Help! Disks kept busy and SMB stops working

April 22, 201610 yr

I've recently put together this unRAID system which is intended to be a media and application server along with providing a virtual HTPC to my media room.

It all runs swimmingly for a little while but after 1-3 days I will typically find my SMB shares, the unRAID web (or one of the docker webs - or a combination) in a non-responsive state.

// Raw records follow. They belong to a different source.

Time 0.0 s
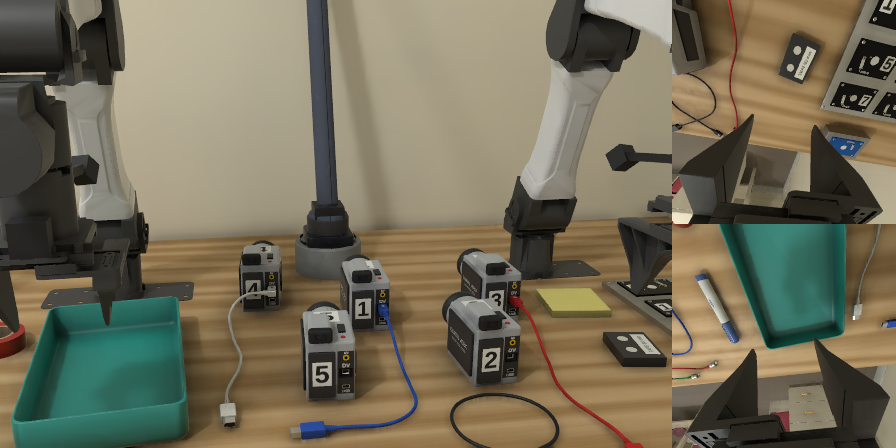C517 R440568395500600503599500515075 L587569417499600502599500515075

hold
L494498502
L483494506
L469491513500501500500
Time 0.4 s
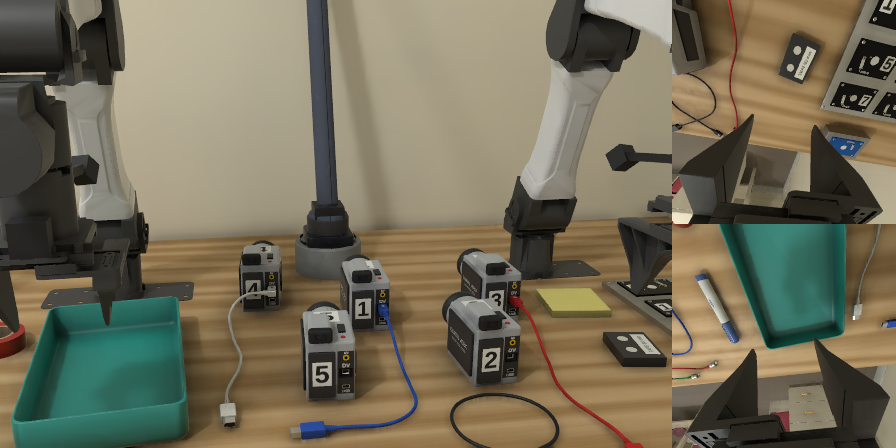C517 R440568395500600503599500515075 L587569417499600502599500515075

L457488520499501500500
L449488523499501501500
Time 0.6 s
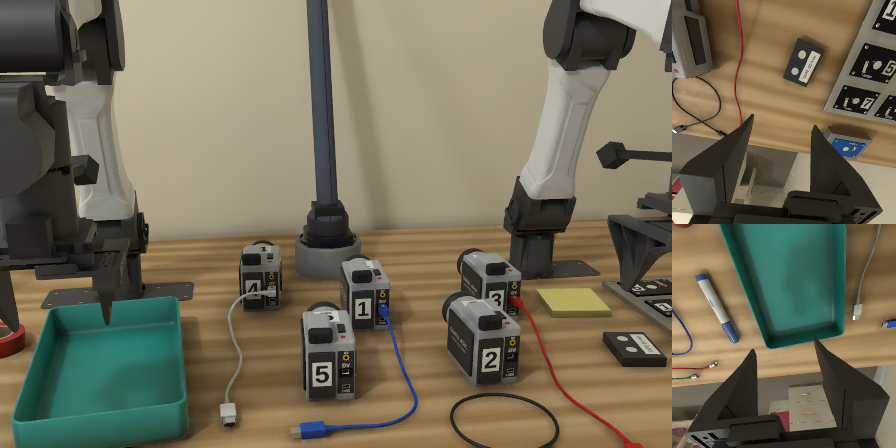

There are some files being held onto (usually by SMBD or SHFS) and while I can unmount some of the drives, there will typically be some which

are held busy by one of those rogue processes and I cannot kill the offending process. This prevents me from shutting down nicely -even using the powerdown plugin, but so far I haven't lost any data (or even been forced to do a parity check on startup). Powerdown -r says its halting the system, but after that nothing happens. I can still login to the system using SSH. My only recourse is to hold down the power button to restart.

The only thing I can see in the log is a couple of mce [Hardware Error]s at boot time. But the problem occurs much later usually and doesn't crash the system at all. I've done a memtest on the system for over 24 hours and Im running everything at normal clock rates (not overclocked).

I have 1 Windows 10 VM (with a video card and a USB bus passed through)

I have 3 dockers running: Mariadb, SABNZBd and SickBeard

I have 2 plugins loaded: Community Applications, Powerdown

The system is pretty beefy too:

cpu: i7 5820K,

ram:32 GB

mobo: ASRock X99 Extreme 6

video: GTX 970

cache: 2x 240GB SSDs

parity 1 6TB

data: 2x 6TB, 2x 4TB, 1x2TB

unraid-diagnostics-20160422-0749.zip

Quote

April 24, 201610 yr

Author

I'm using 6.2 beta 20.... Do you think downgrading to 6.1 release would fix this? or even upgrading to 6.2 beta 21?

Quote

April 24, 201610 yr

You should be on the newest beta. Since the last beta is not supported anymore.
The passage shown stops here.